If Select produces n documents it becomes n inserts. You can’t have duplicate document keys.

If you want do single document.

INSERT INTO FULL_TGT (KEY "1" , VALUE {doc})
SELECT ARRAY_AGG({ ASDT, LOS, GS, SRC, BID, SUB_NM, LST_SHOP, SHOP_STAT,RATES}) AS doc
FROM ( SELECT  ASDT, LOS, GS, SRC, BID, SUB_NM, LST_SHOP, SHOP_STAT,
       ARRAY_AGG({ARR_DT, RATEBYTYPE}) AS RATES
FROM ( SELECT ASDT, LOS, GS, SRC, BID, SUB_NM, LST_SHOP, SHOP_STAT, ARR_DT,
              ARRAY_AGG({RTYPE, INC_FLG, QUAL_FLG, REST_FLG, LN_STAT, RATE}) AS RATEBYTYPE
        FROM FULL_SRC  AS d
        GROUP BY ASDT, LOS, GS, SRC, BID, SUB_NM, LST_SHOP, SHOP_STAT, ARR_DT) AS d1
GROUP BY ASDT, LOS, GS, SRC, BID, SUB_NM, LST_SHOP, SHOP_STAT) AS d2

NOTE: Too many nested arrays may be difficult to navigate.

In relational world : ASDT is not a Key and it is a same value across all rows and I have cbimport this data here in SRC bucket . So SRC bucket has key as k::1 , k::2 as I did with #MONO_INCR# in cbimport .
so it has different keys as id but not ASDT .
I was expecting to use ASDT as key and thinking this would be merged in TARGET document which gave CAS error so I tried to make my KEY “1” for 1 document .So I am not sure how to define keys here …
Yes I have lot of nested arrays and not too many levels though . You think performance wise its not advisable ?
This goes to my original question on best practice on nesting and unnest . plus how the update can be handled inside nested attributes

INSERT INTO FULL_TGT (KEY doc.ASDT  , VALUE doc)
SELECT {ASDT, LOS, GS, SRC, BID, SUB_NM, LST_SHOP, SHOP_STAT,
       "RATES":ARRAY_AGG({ARR_DT, RATEBYTYPE})} doc
FROM ( SELECT ASDT, LOS, GS, SRC, BID, SUB_NM, LST_SHOP, SHOP_STAT, ARR_DT,
              ARRAY_AGG({RTYPE, INC_FLG, QUAL_FLG, REST_FLG, LN_STAT, RATE}) AS RATEBYTYPE
        FROM FULL_SRC  AS d
        GROUP BY ASDT, LOS, GS, SRC, BID, SUB_NM, LST_SHOP, SHOP_STAT, ARR_DT) AS d1
GROUP BY ASDT, LOS, GS, SRC, BID, SUB_NM, LST_SHOP, SHOP_STAT;

There might already something with that date, you can delete or change key
If you want overwrite use UPSERT vs INSERT

If you need you can do
KEY “prefix”||doc.ASDT
NOTE: same ASDT and different values of LOS, GS, SRC, BID, SUB_NM, LST_SHOP, SHOP_STAT can generate same key can cause issue,
You can use KEY UUID() or come up unique key

I used prefix , no help with below error . Guessing I need to do sequencing (relational world) . How can I achieve this in CB ?
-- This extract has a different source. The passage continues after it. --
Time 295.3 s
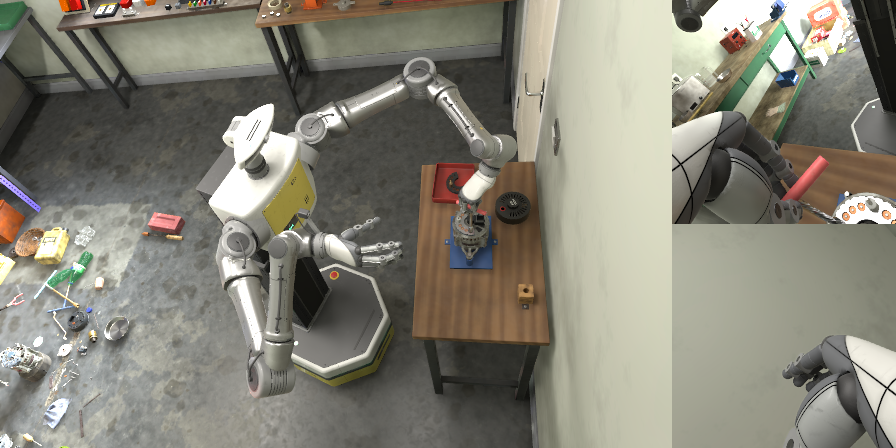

12009DML Error, possible causes include CAS mismatch or concurrent modificationFailed to perform insert - cause: Duplicate Key prefix2020-01-06

However UPSERT works but it doesn’t help as I have 155K source documents which needs to be processed and insert into arrays by dates where I see only 1 document in TARGET with 2220 lines so definitely it is cutting out .

NOTE: same ASDT and different values of LOS, GS, SRC, BID, SUB_NM, LST_SHOP, SHOP_STAT can generate same key can cause issue,
You can use KEY UUID() or come up unique key

There is no sequence in the N1QL. You can use UUID( )
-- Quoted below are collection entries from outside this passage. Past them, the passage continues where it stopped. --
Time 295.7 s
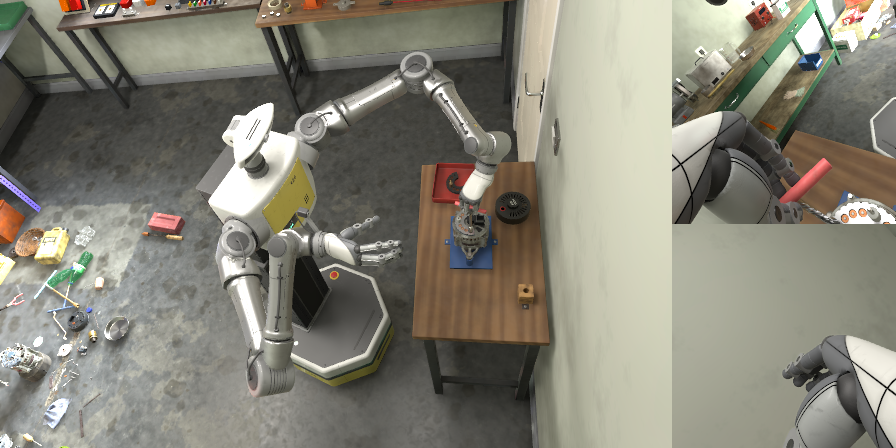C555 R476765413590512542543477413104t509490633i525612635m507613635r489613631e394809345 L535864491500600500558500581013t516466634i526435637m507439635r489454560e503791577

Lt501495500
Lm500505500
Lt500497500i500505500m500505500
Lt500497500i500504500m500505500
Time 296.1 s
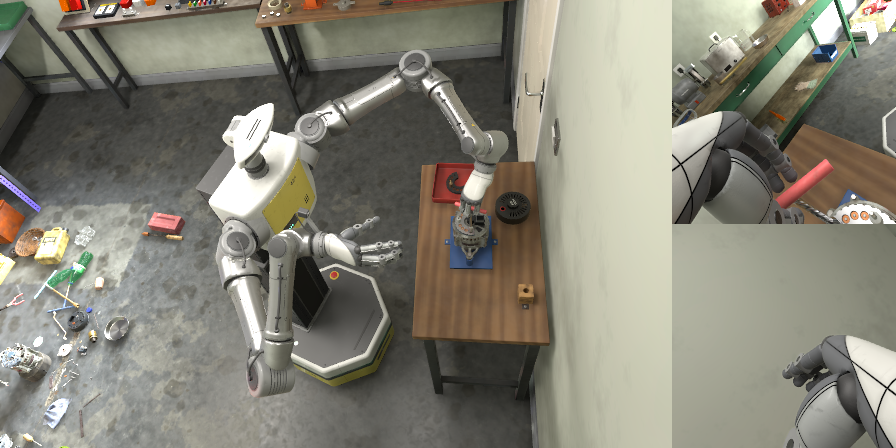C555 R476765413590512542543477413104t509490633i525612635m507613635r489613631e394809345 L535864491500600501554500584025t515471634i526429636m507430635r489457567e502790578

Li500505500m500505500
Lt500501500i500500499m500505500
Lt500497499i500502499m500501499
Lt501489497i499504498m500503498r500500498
INSERT INTO FULL_TGT (KEY dockey  , VALUE doc)
SELECT {ASDT, LOS, GS, SRC, BID, SUB_NM, LST_SHOP, SHOP_STAT,
       "RATES":ARRAY_AGG({ARR_DT, RATEBYTYPE})} doc, MIN(dockey) AS dockey
FROM ( SELECT ASDT, LOS, GS, SRC, BID, SUB_NM, LST_SHOP, SHOP_STAT, ARR_DT, MIN(META().id) AS dockey,
              ARRAY_AGG({RTYPE, INC_FLG, QUAL_FLG, REST_FLG, LN_STAT, RATE}) AS RATEBYTYPE
        FROM FULL_SRC  AS d
        GROUP BY ASDT, LOS, GS, SRC, BID, SUB_NM, LST_SHOP, SHOP_STAT, ARR_DT) AS d1
GROUP BY ASDT, LOS, GS, SRC, BID, SUB_NM, LST_SHOP, SHOP_STAT;

I got error : syntax error - at ARRAY_AGG

Sorry sorted out missing ,
I tried UUID() and not sure what it is doing though as I see it is creating random ID’s but my entire document is splitted into 28 subparts where some of the documents keeping different ARR_DT but I guess this is not what I want

, is missing.

clear up target bucket those might be from previous once
run select and see each document will insert as separate document

Yeh , fixed … I did flush bucket before each insert … this time also its split to 28 docs … I am not sure why it is doing so … is that because of exceeding 1 MB doc limit .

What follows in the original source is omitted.